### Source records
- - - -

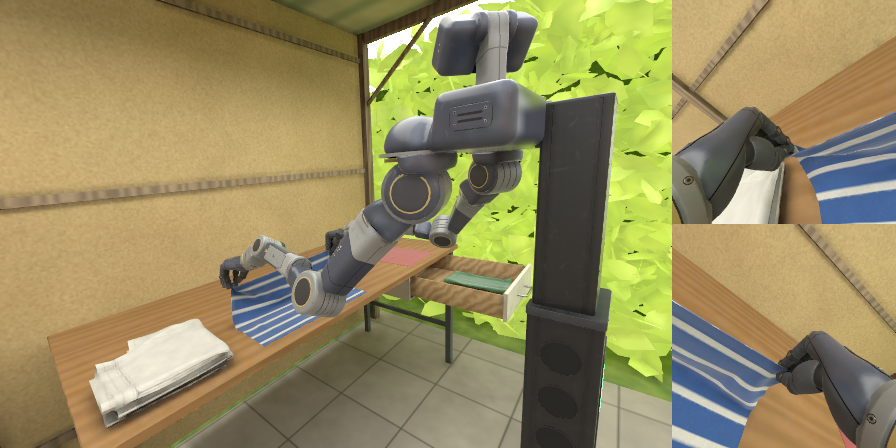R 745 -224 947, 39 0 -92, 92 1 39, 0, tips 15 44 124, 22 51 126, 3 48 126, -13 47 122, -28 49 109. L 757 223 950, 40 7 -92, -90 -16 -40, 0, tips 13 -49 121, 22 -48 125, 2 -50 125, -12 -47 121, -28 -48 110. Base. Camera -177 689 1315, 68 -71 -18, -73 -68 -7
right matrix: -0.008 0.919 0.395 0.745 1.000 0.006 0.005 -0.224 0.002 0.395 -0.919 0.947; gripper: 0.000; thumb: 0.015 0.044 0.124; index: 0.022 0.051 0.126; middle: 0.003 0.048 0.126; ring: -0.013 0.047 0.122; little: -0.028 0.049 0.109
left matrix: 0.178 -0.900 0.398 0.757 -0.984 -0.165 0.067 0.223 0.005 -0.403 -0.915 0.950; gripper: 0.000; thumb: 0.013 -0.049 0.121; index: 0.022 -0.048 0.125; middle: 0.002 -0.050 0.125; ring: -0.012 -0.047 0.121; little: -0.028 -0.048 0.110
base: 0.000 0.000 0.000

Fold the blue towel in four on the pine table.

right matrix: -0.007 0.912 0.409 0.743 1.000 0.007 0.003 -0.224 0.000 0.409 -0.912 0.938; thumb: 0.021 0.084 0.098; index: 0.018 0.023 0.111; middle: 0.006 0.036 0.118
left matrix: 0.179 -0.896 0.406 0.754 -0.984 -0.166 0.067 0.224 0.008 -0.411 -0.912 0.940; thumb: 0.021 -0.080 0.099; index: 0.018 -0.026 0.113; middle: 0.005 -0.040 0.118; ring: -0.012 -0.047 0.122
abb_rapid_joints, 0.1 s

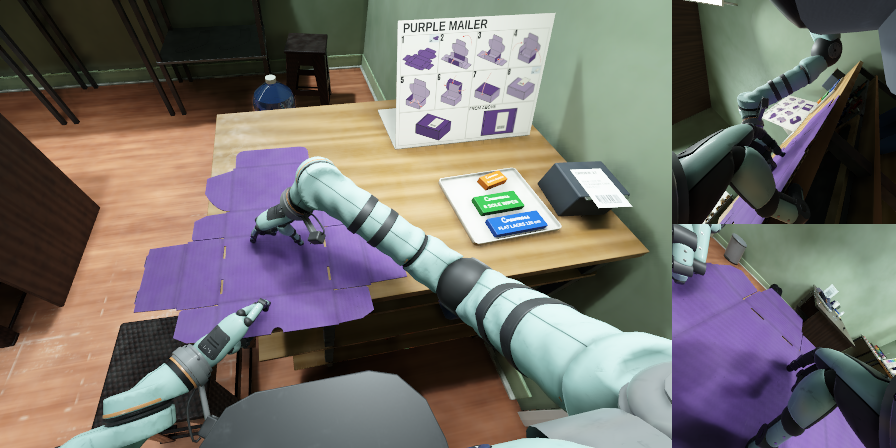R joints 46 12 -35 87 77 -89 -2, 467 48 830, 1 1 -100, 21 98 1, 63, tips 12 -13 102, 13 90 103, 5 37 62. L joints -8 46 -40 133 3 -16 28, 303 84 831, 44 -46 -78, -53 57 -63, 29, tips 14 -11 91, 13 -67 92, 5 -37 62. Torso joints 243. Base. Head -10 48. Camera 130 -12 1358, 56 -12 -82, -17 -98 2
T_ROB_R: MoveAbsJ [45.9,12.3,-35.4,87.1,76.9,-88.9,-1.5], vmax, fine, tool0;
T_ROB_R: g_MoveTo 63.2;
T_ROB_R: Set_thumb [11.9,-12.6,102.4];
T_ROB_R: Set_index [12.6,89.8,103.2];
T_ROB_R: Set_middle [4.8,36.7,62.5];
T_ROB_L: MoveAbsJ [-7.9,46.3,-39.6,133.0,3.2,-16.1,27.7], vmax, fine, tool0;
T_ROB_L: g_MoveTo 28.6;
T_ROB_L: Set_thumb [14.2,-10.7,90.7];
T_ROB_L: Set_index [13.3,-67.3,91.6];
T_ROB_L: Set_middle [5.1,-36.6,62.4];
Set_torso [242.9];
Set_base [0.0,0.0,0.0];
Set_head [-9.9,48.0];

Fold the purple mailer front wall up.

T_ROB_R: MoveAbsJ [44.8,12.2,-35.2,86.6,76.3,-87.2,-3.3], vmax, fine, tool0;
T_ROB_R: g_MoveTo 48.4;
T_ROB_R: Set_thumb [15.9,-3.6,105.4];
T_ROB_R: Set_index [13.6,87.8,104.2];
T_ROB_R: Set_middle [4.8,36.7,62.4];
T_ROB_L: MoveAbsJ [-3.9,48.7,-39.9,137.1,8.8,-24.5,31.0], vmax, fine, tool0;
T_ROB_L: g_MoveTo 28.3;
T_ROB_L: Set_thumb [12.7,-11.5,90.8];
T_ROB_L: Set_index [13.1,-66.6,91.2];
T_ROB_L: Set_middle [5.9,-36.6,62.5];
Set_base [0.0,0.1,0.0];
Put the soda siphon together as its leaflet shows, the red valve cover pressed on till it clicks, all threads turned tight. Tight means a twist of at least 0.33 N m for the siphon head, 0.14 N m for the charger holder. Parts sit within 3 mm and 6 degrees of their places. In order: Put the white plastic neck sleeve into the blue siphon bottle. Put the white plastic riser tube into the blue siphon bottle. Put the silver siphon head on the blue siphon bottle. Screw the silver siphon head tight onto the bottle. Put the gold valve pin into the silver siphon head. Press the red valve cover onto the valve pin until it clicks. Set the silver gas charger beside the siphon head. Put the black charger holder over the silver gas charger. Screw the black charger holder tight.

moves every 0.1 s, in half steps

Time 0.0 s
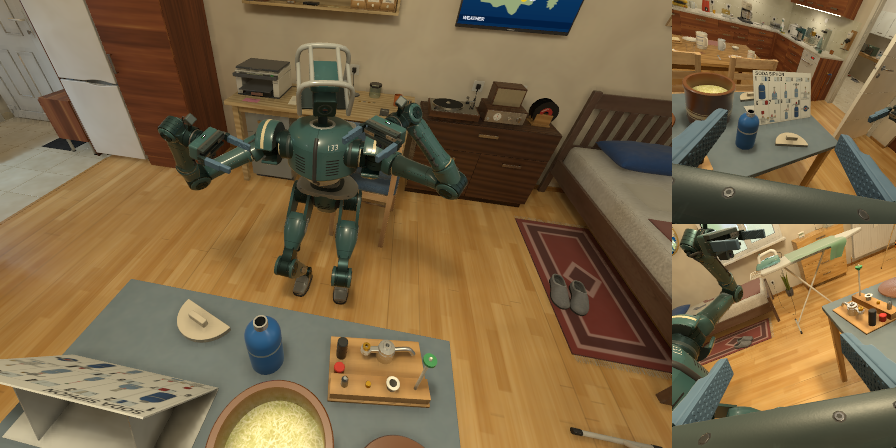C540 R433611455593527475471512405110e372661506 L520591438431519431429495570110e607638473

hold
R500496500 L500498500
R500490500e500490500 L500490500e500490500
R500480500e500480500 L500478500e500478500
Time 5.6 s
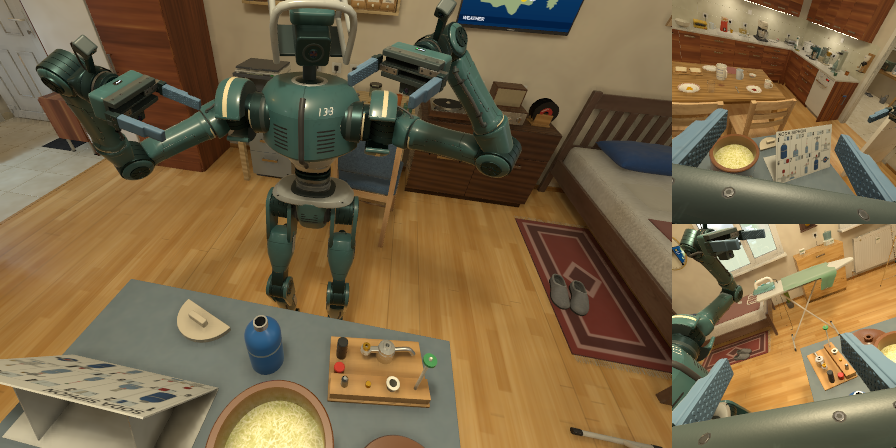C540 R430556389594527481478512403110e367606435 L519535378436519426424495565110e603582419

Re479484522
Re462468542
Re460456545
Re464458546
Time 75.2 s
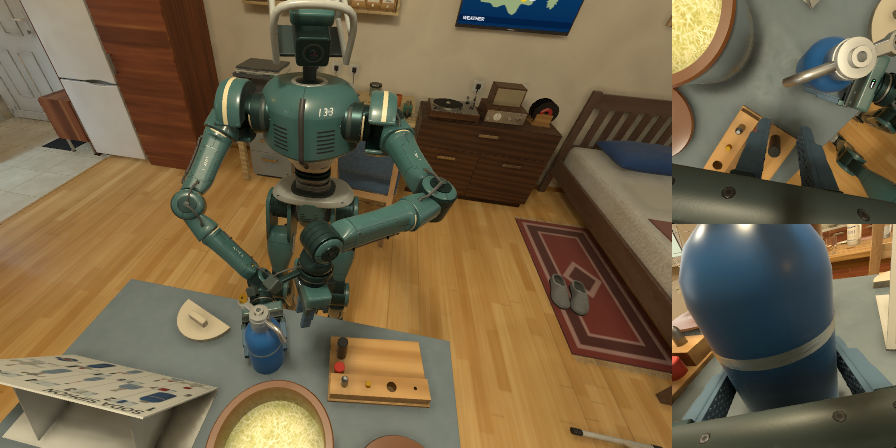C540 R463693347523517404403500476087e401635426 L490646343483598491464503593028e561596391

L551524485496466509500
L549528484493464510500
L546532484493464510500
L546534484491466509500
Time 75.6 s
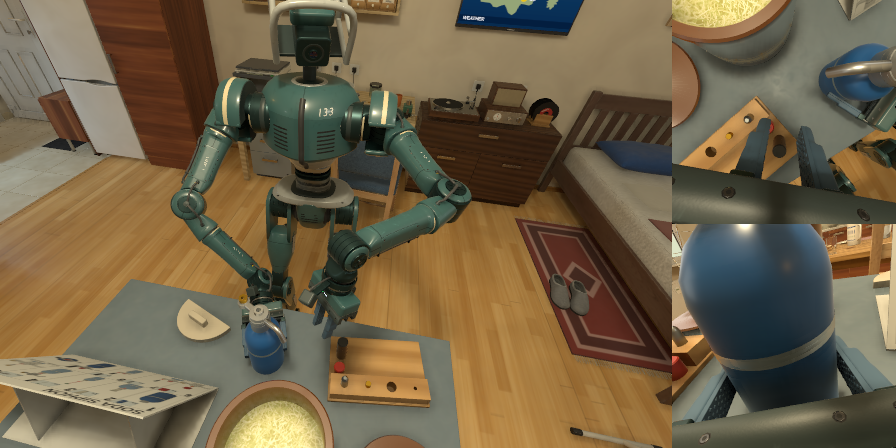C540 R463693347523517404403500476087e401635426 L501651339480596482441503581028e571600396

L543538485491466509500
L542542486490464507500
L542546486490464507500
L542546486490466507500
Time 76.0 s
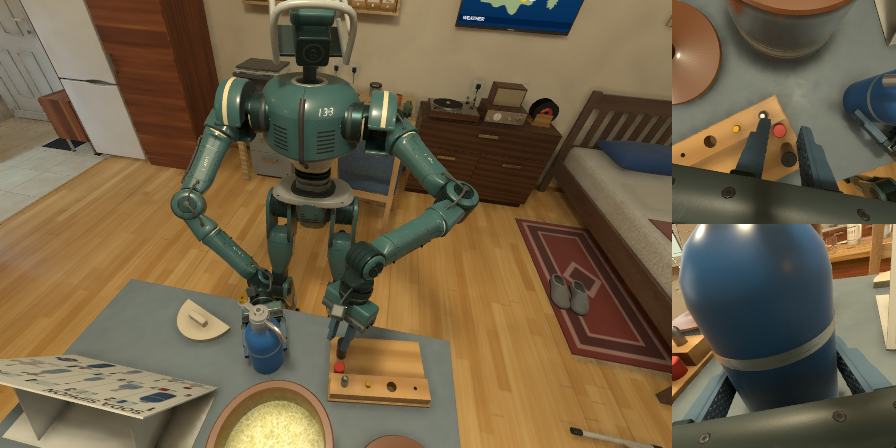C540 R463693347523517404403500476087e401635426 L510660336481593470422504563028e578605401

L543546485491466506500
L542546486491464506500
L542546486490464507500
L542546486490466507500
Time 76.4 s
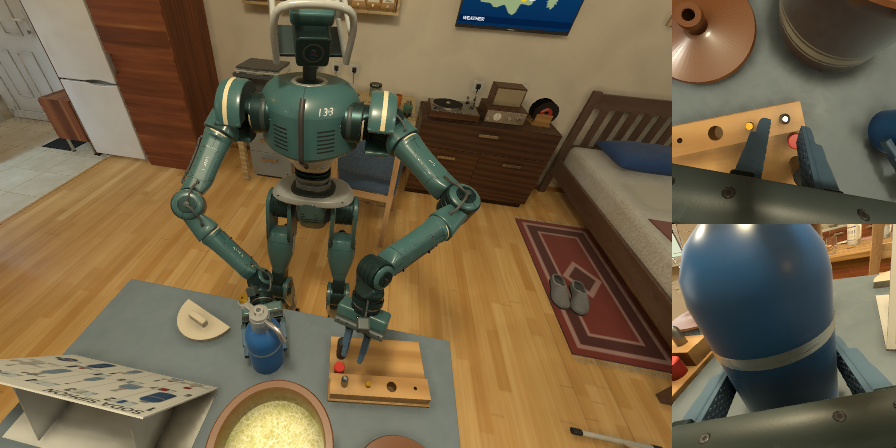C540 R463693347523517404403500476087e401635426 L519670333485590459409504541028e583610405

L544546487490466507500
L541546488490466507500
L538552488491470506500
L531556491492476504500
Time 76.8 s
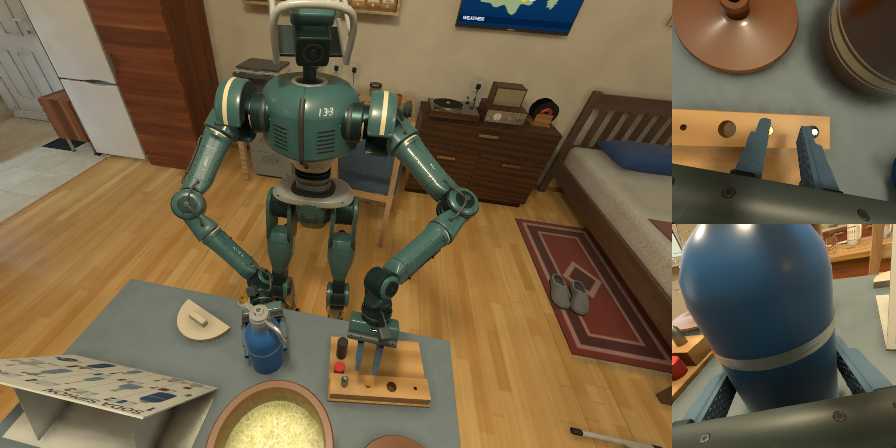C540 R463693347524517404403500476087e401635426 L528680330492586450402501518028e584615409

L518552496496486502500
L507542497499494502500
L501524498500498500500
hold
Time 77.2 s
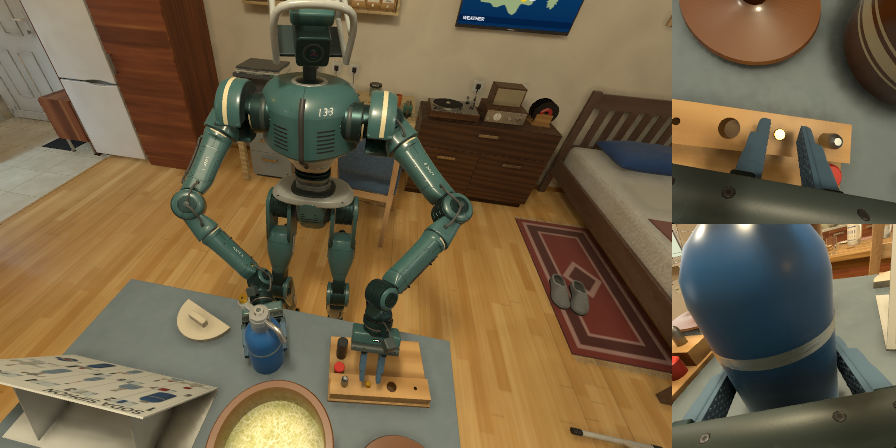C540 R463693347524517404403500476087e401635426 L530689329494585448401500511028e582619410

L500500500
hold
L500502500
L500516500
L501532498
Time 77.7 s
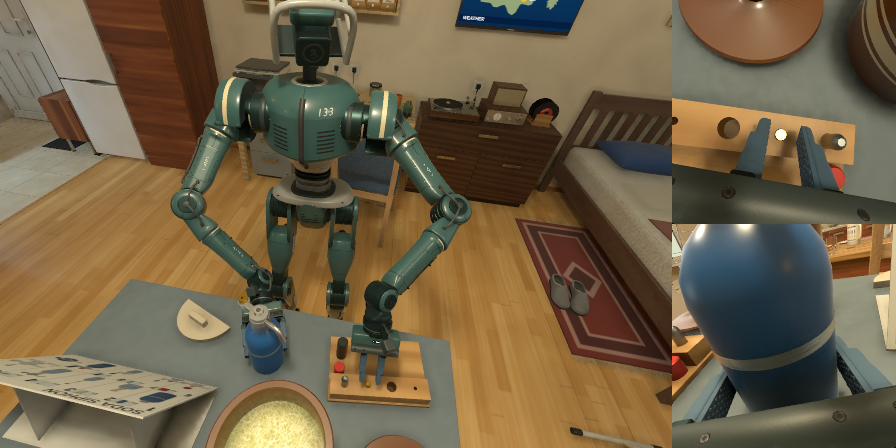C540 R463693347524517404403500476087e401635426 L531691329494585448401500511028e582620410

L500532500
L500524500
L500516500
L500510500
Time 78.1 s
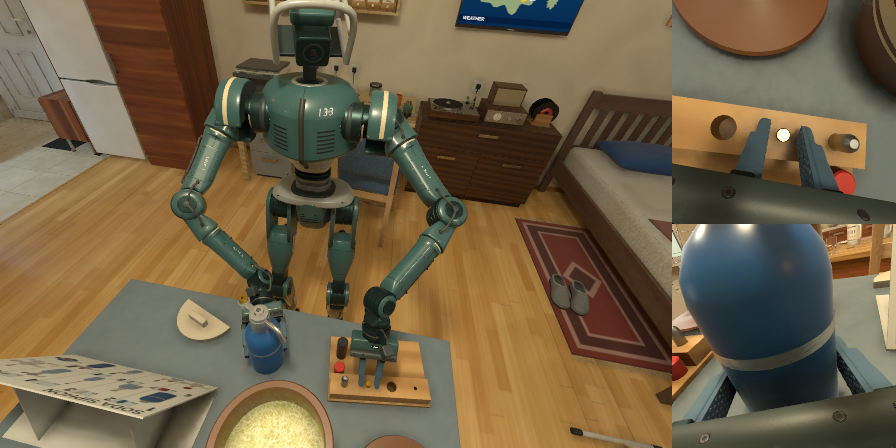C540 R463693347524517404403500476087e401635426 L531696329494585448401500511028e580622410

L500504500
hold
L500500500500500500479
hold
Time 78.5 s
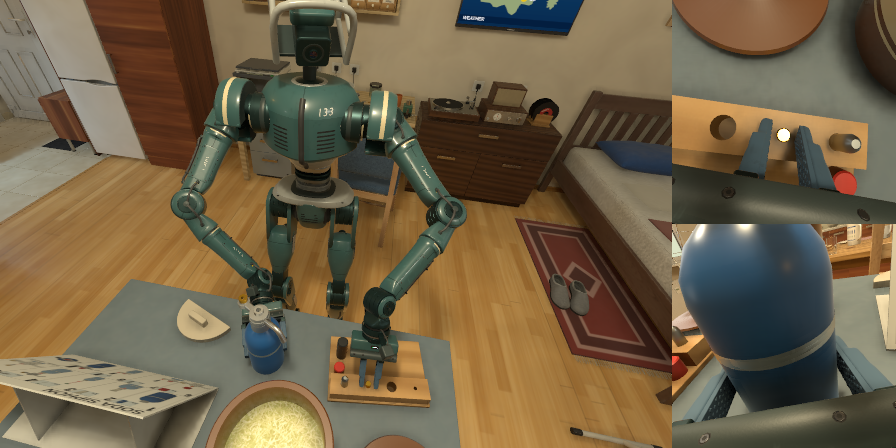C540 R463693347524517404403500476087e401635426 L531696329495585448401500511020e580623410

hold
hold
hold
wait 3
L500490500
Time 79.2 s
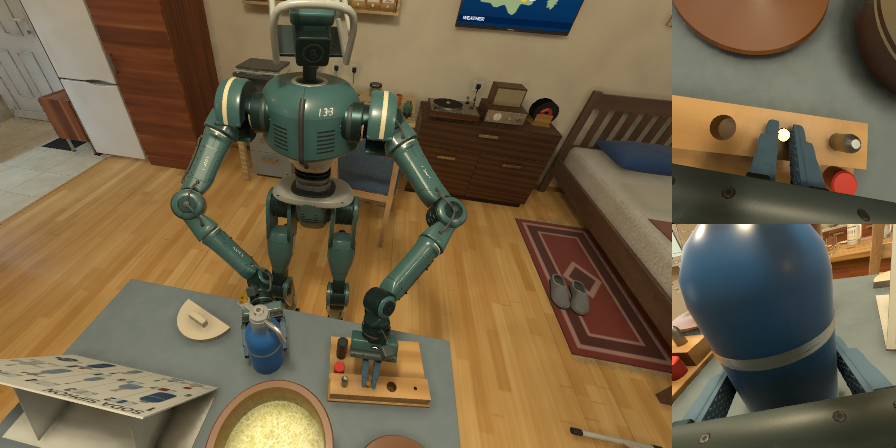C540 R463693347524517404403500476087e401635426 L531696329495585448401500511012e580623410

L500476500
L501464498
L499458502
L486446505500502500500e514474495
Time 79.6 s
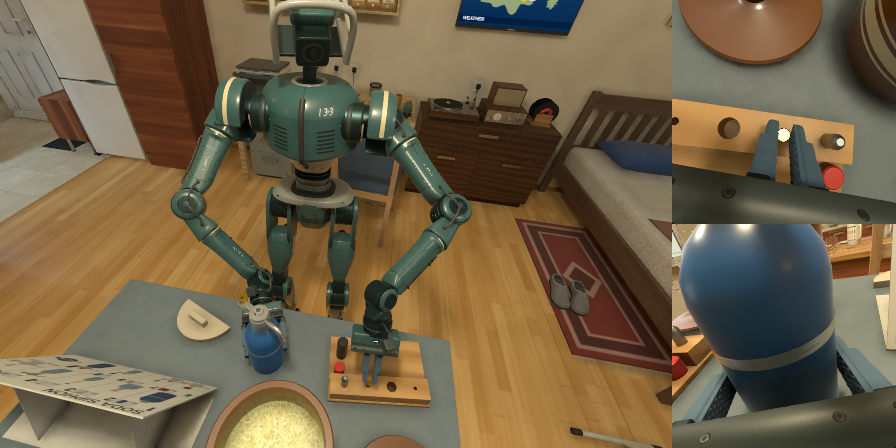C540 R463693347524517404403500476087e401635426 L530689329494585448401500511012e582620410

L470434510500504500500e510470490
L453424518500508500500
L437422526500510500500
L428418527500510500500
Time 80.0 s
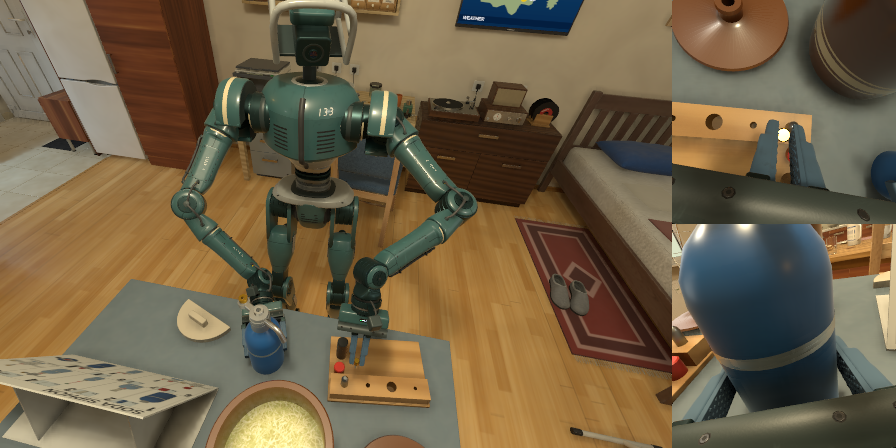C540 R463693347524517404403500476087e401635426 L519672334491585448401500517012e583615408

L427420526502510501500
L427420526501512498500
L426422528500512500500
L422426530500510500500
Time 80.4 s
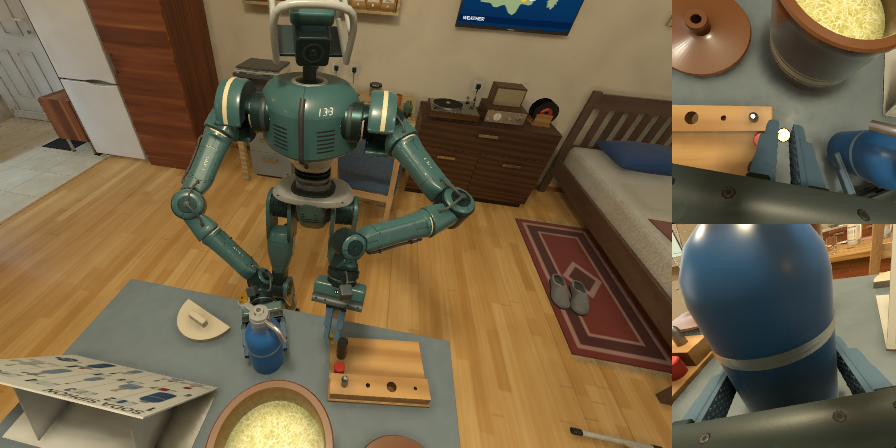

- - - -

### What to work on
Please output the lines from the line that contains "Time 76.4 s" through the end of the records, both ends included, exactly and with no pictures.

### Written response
Time 76.4 s
C540 R463693347523517404403500476087e401635426 L519670333485590459409504541028e583610405

L544546487490466507500
L541546488490466507500
L538552488491470506500
L531556491492476504500
Time 76.8 s
C540 R463693347524517404403500476087e401635426 L528680330492586450402501518028e584615409

L518552496496486502500
L507542497499494502500
L501524498500498500500
hold
Time 77.2 s
C540 R463693347524517404403500476087e401635426 L530689329494585448401500511028e582619410

L500500500
hold
L500502500
L500516500
L501532498
Time 77.7 s
C540 R463693347524517404403500476087e401635426 L531691329494585448401500511028e582620410

L500532500
L500524500
L500516500
L500510500
Time 78.1 s
C540 R463693347524517404403500476087e401635426 L531696329494585448401500511028e580622410

L500504500
hold
L500500500500500500479
hold
Time 78.5 s
C540 R463693347524517404403500476087e401635426 L531696329495585448401500511020e580623410

hold
hold
hold
wait 3
L500490500
Time 79.2 s
C540 R463693347524517404403500476087e401635426 L531696329495585448401500511012e580623410

L500476500
L501464498
L499458502
L486446505500502500500e514474495
Time 79.6 s
C540 R463693347524517404403500476087e401635426 L530689329494585448401500511012e582620410

L470434510500504500500e510470490
L453424518500508500500
L437422526500510500500
L428418527500510500500
Time 80.0 s
C540 R463693347524517404403500476087e401635426 L519672334491585448401500517012e583615408

L427420526502510501500
L427420526501512498500
L426422528500512500500
L422426530500510500500
Time 80.4 s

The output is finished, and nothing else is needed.